I am sufficiently certain that there are other examples of the same
sort of thing out there, many probably better, that I haven‘t even
bothered to try Googling for it. I mainly present this as A) an example
of a few of the nicer features of bash
, and B) as a little
demonstration of the program I used for post-processing the file, Kallychore.
The plain text source for this file is at http://evanswinner.github.io/sets.kc.
If you would like to play with the bash
functions defined
here, you can install Kallychore and then download the source with:
$ curl evanswinner.github.io/sets.kc > sets.kc
Then source the file with
$ source <(kallychore sets.kc)
Then the functions will be defined in your current session.
So, before we begin, let‘s generate four files with test data, a.txt, b.txt, c.txt, and d.txt. We will also create an empty file, E, to be an empty set.
#### Code Cell Start ##########
IFS=$'\n'
for i in 2 1 3 1 4; do echo $i >> a.txt; done
for i in 3 4 5 6; do echo $i >> b.txt; done
for i in 4 5 4 5; do echo $i >> c.txt; done
for i in 1 3 3 3 3 3 3 5 7 9; do echo $i >> d.txt; done
touch E
###############################
Let’s display the data once, just so you see that it’s really there. As long as we’re doing that, we might as well format it nicely in little tables with headers. We will use a semi-colon to put two commands on a single line, which is often a bad idea, but which seems best here, as it keeps related things together and makes it clear what is being done.

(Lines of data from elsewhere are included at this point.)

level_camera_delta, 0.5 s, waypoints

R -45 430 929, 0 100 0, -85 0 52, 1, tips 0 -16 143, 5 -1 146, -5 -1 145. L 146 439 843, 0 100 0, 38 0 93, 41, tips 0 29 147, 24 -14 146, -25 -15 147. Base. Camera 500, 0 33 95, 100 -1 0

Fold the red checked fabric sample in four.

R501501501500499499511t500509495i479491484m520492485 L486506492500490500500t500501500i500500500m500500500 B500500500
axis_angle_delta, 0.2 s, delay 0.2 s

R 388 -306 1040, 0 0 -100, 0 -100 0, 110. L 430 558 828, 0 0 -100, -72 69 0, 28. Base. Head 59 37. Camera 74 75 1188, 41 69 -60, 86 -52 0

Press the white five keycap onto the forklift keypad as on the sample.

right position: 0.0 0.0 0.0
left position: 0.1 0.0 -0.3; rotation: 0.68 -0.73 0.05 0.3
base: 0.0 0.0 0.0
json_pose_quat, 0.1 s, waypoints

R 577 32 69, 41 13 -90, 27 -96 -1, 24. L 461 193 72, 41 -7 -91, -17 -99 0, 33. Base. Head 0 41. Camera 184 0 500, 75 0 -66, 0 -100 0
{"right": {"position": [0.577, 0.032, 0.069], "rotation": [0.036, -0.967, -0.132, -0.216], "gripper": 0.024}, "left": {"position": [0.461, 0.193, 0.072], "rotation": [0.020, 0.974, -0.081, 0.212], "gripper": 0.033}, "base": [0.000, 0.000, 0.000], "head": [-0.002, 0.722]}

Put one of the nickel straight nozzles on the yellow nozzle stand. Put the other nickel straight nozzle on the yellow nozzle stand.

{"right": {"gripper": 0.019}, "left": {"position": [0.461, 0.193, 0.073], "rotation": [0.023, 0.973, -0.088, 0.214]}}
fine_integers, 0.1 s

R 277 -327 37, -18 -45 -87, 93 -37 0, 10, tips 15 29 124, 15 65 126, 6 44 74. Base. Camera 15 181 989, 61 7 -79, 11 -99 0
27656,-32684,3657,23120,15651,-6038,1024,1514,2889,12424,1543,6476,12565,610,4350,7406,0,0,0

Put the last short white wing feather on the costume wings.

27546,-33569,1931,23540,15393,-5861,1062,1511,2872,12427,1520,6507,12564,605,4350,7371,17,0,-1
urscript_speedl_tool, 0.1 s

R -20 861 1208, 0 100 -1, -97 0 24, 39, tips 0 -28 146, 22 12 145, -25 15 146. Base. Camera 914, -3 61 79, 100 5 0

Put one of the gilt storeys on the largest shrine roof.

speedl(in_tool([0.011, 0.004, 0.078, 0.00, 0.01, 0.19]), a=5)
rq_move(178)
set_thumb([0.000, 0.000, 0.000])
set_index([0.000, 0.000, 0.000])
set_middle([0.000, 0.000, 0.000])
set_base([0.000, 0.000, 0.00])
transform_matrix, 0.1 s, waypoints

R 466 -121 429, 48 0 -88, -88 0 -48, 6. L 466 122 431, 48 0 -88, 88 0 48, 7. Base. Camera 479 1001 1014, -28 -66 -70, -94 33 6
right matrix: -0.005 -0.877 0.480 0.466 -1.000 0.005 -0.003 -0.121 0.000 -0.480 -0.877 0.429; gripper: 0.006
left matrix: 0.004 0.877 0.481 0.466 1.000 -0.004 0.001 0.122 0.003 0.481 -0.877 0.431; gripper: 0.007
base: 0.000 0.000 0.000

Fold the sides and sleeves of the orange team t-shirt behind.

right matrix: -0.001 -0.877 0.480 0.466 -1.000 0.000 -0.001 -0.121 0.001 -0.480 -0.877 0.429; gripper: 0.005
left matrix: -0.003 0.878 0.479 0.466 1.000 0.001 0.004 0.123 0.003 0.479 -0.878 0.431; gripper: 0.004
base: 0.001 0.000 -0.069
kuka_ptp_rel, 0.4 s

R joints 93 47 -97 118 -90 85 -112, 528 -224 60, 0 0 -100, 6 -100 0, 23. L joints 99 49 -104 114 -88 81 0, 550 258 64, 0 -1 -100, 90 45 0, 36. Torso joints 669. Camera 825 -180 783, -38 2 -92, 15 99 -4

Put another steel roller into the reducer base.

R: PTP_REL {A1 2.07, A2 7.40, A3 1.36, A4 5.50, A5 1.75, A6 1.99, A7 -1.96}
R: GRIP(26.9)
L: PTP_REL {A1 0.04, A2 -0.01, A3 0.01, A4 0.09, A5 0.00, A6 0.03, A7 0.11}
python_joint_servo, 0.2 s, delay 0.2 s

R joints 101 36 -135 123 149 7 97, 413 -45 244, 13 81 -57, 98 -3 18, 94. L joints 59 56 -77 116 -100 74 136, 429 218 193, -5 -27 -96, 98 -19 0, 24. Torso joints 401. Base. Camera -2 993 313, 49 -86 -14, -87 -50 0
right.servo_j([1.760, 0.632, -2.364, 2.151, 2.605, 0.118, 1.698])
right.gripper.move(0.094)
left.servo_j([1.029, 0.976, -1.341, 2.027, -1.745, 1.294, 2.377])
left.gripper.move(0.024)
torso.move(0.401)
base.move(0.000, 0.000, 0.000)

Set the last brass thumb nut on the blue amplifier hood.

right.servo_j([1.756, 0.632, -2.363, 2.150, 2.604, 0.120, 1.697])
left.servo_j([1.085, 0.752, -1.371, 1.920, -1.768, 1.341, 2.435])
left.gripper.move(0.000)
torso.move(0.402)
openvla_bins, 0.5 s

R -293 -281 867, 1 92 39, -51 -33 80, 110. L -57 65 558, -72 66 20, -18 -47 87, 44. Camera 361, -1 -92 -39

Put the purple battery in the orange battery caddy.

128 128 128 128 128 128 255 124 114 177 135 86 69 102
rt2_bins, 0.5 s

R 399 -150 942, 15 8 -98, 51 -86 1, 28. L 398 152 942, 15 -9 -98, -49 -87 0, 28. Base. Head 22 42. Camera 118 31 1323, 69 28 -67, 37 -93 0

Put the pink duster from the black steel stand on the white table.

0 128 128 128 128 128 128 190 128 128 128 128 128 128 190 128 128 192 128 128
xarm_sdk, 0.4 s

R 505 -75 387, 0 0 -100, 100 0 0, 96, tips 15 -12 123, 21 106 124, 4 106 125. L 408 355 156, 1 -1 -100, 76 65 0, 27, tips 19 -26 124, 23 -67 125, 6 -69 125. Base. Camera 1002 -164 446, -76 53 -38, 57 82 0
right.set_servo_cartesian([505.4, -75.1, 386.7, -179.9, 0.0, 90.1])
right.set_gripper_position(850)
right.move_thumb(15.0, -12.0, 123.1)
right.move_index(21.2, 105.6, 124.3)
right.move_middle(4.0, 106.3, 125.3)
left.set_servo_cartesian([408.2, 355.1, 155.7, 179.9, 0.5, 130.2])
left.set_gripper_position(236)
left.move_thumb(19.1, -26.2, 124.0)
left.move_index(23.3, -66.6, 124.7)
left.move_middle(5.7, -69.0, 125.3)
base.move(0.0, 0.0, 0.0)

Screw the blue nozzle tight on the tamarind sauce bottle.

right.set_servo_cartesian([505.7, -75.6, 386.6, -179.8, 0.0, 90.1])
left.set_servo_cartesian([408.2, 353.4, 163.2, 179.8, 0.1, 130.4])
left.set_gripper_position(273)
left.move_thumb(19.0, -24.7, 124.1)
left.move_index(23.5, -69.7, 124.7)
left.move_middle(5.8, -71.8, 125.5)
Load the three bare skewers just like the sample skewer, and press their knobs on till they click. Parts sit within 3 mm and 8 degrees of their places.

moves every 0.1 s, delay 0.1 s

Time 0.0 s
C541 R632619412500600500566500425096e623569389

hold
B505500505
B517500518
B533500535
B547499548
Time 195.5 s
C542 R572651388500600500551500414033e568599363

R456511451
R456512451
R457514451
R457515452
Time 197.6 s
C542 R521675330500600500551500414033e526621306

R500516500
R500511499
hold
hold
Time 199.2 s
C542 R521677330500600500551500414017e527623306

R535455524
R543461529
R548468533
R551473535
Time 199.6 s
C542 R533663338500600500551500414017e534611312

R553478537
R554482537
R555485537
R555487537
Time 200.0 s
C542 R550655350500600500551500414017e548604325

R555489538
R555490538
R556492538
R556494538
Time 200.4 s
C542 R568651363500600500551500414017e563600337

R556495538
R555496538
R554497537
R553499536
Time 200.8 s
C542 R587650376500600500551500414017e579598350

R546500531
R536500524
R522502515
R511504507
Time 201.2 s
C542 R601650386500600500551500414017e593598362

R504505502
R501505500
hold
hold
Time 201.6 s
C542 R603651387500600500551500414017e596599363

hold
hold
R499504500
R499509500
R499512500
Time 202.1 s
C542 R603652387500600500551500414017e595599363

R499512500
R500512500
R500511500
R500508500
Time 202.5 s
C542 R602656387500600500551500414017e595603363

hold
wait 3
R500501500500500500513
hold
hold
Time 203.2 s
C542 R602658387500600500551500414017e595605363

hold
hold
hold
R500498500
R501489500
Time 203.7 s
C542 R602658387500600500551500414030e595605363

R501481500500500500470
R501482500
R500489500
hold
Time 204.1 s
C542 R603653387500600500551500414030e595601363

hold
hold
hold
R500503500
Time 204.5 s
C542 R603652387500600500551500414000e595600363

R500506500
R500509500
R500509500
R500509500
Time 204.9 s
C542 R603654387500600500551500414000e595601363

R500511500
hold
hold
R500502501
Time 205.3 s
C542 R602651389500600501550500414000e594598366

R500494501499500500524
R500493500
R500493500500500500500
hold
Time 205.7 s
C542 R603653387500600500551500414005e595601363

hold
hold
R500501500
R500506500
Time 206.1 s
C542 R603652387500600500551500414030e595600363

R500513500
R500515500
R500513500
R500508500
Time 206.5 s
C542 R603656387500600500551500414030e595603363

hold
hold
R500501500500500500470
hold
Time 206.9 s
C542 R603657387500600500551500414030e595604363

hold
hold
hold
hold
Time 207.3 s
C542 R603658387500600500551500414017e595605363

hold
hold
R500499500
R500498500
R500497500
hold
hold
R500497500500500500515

#### Code Cell Start ##########
echo -e "\nFile a.txt\n==========" ; cat a.txt
echo -e "\nFile b.txt\n==========" ; cat b.txt
echo -e "\nFile c.txt\n==========" ; cat c.txt
echo -e "\nFile d.txt\n==========" ; cat d.txt
###############################
File a.txt
==========
2
1
3
1
4
File b.txt
==========
3
4
5
6
File c.txt
==========
4
5
4
5
File d.txt
==========
1
3
3
3
3
3
3
5
7
9
First, our concept of a set here is a file, and our concept of a set member is a line in a file. This means that we cannot have any sort of notion of sets containing other sets, only a single level of set containing things.
Also, a set, properly speaking, does not have duplicate members, so
the first thing we will need to do is to make our “random” data into an
actual set, by removing any duplicates. This is easy to do. We just sort
the data using sort
and then pipe that to
uniq
. uniq
will remove all duplicate lines
that are next to each other. Before that can work, though, the
duplicates have to be next to each other. That’s why we sort
the lines first. The resulting data are now sorted. The members of a set
are not, qua set members, ordered; but it won’t hurt anything
to leave them sorted in lexicographical order.
So, to do this to file a.txt, it would look like this:
$ sort a.txt | uniq
But let‘s wrap that logic into a function — in proper Unix style,
we‘ll give it the brief and cryptic name, mkset
. And while
we‘re at it, why not just glom together the lines from as many files as
we want all at once. We‘ll use the variable $@ to mean “all the files we
specify.”
#### Code Cell Start ##########
mkset () { sort $@ | uniq; }
###############################
Let‘s try it out, and while we‘re at it, we‘ll format that output too. We don‘t need to do all of them for you to get the idea, I trust.
#### Code Cell Start ##########
echo -e "Set C\n=====" ; mkset c.txt
echo -e "\nSet D\n=====" ; mkset d.txt
###############################
Set C
=====
4
5
Set D
=====
1
3
5
7
9
Ok, last thing. Many of the functions we define below are going to
want to have a file as input, and using process substitution using
mkset
doesn’t always work easily. So, while I generally
detest generating temporary files, we’re going to generate set versions
of all our test files and call them A, B, C, and D. E, the empty set, we
already created.
#### Code Cell Start ##########
mkset a.txt > A ; mkset b.txt > B
mkset c.txt > C ; mkset d.txt > D
###############################
Ok, so now we have a function that will make a set out of the lines
in any text file. The astute reader may have noticed something here.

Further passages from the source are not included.